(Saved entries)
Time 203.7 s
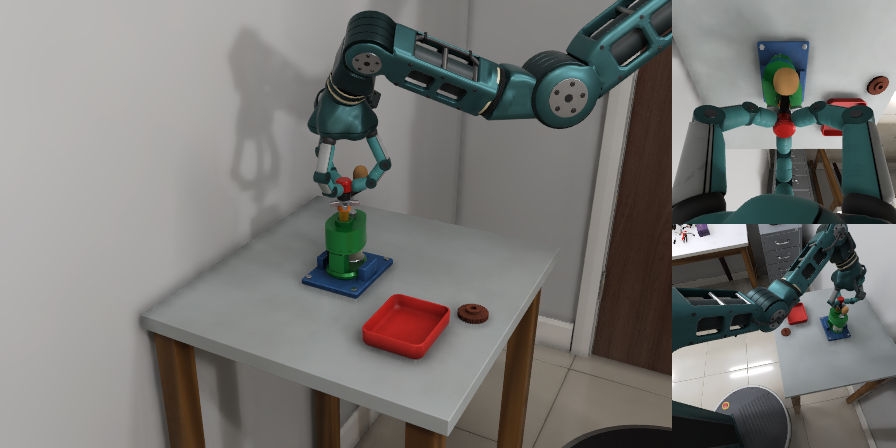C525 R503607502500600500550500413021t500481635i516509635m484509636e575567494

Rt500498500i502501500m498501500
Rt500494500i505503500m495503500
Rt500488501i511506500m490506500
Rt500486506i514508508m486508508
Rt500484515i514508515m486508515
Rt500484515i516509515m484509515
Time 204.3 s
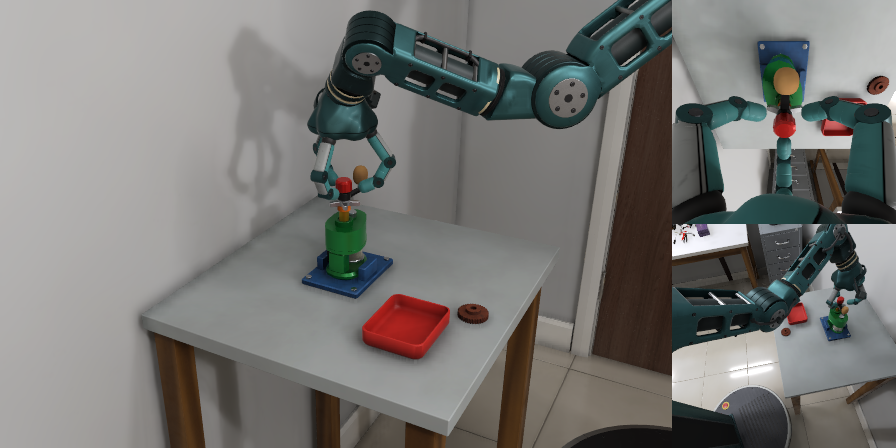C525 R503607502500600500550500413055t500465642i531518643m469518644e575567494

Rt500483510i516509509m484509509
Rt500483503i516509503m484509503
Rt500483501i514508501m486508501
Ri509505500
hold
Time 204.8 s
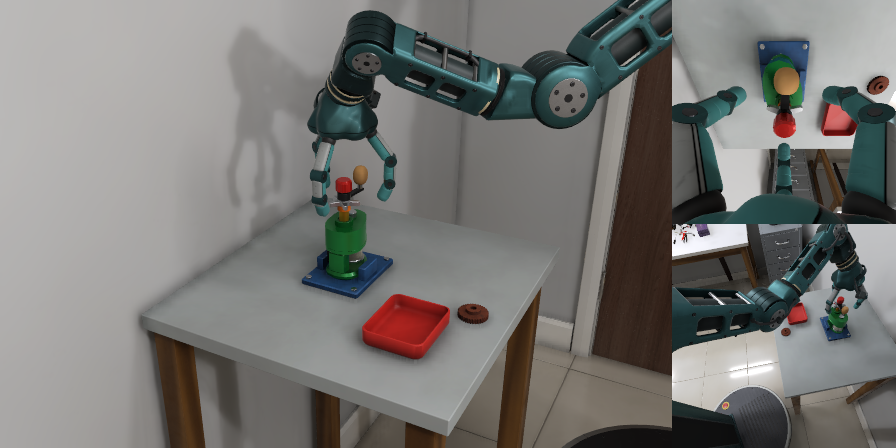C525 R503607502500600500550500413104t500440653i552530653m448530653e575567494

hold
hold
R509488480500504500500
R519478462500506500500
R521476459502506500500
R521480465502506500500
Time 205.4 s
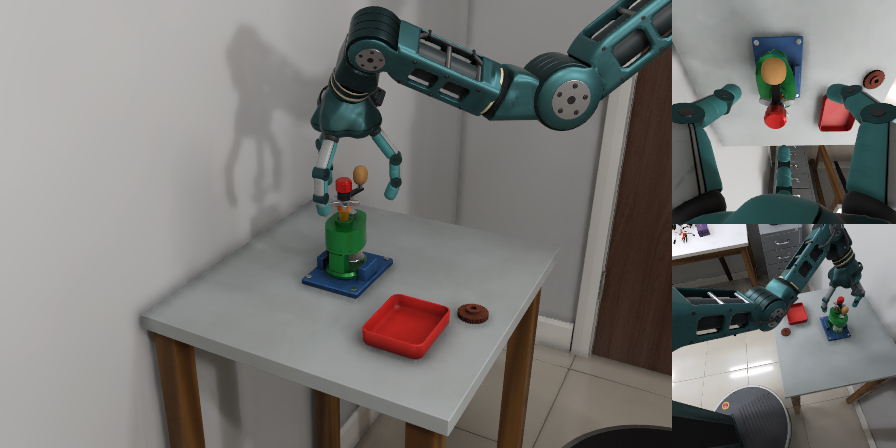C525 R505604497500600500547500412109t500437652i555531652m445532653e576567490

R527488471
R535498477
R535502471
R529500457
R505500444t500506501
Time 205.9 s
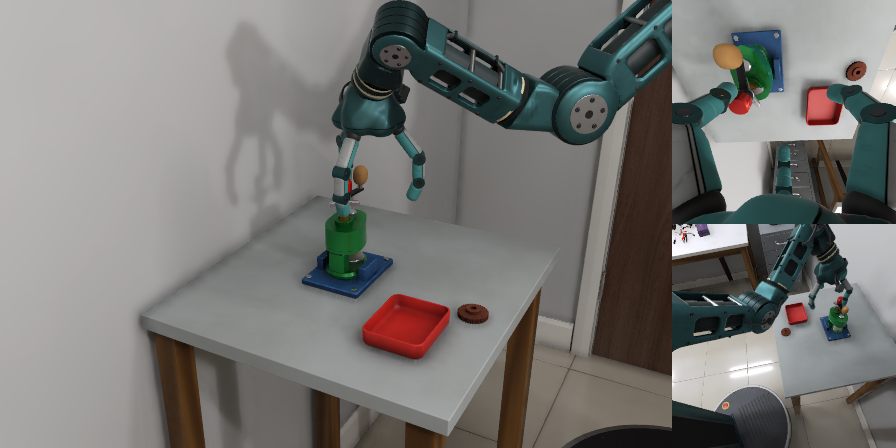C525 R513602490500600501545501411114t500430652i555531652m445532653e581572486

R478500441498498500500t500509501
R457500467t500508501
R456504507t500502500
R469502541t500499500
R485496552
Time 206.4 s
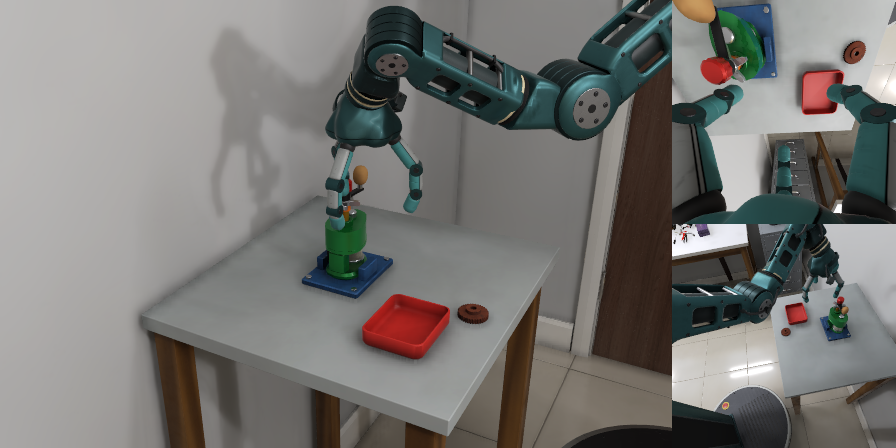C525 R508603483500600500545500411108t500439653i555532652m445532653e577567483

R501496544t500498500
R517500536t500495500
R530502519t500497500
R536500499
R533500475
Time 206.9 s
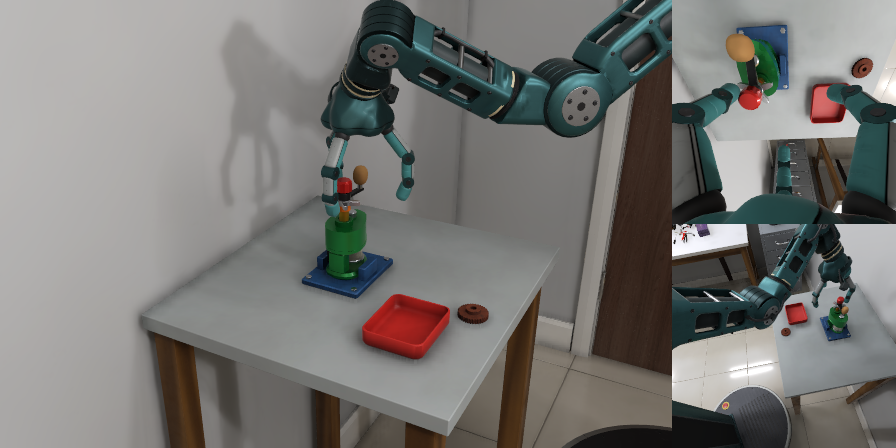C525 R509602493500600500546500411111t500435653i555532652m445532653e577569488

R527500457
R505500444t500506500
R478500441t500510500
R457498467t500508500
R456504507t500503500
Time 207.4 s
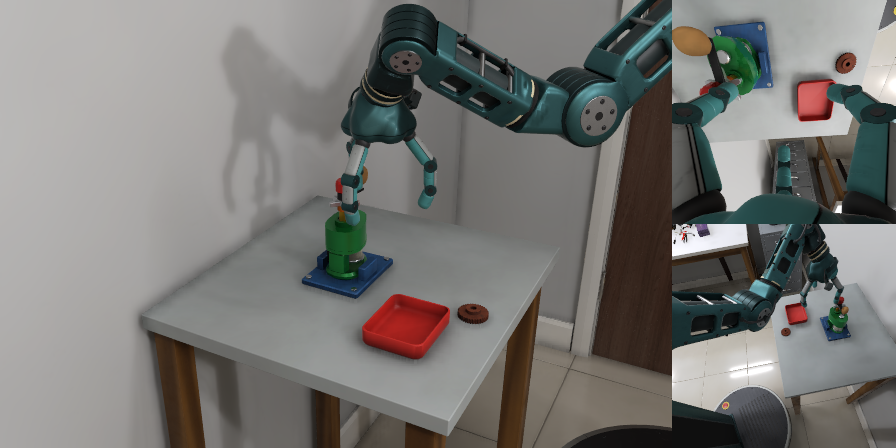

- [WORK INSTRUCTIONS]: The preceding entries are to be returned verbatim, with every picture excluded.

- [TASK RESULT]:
Time 203.7 s
C525 R503607502500600500550500413021t500481635i516509635m484509636e575567494

Rt500498500i502501500m498501500
Rt500494500i505503500m495503500
Rt500488501i511506500m490506500
Rt500486506i514508508m486508508
Rt500484515i514508515m486508515
Rt500484515i516509515m484509515
Time 204.3 s
C525 R503607502500600500550500413055t500465642i531518643m469518644e575567494

Rt500483510i516509509m484509509
Rt500483503i516509503m484509503
Rt500483501i514508501m486508501
Ri509505500
hold
Time 204.8 s
C525 R503607502500600500550500413104t500440653i552530653m448530653e575567494

hold
hold
R509488480500504500500
R519478462500506500500
R521476459502506500500
R521480465502506500500
Time 205.4 s
C525 R505604497500600500547500412109t500437652i555531652m445532653e576567490

R527488471
R535498477
R535502471
R529500457
R505500444t500506501
Time 205.9 s
C525 R513602490500600501545501411114t500430652i555531652m445532653e581572486

R478500441498498500500t500509501
R457500467t500508501
R456504507t500502500
R469502541t500499500
R485496552
Time 206.4 s
C525 R508603483500600500545500411108t500439653i555532652m445532653e577567483

R501496544t500498500
R517500536t500495500
R530502519t500497500
R536500499
R533500475
Time 206.9 s
C525 R509602493500600500546500411111t500435653i555532652m445532653e577569488

R527500457
R505500444t500506500
R478500441t500510500
R457498467t500508500
R456504507t500503500
Time 207.4 s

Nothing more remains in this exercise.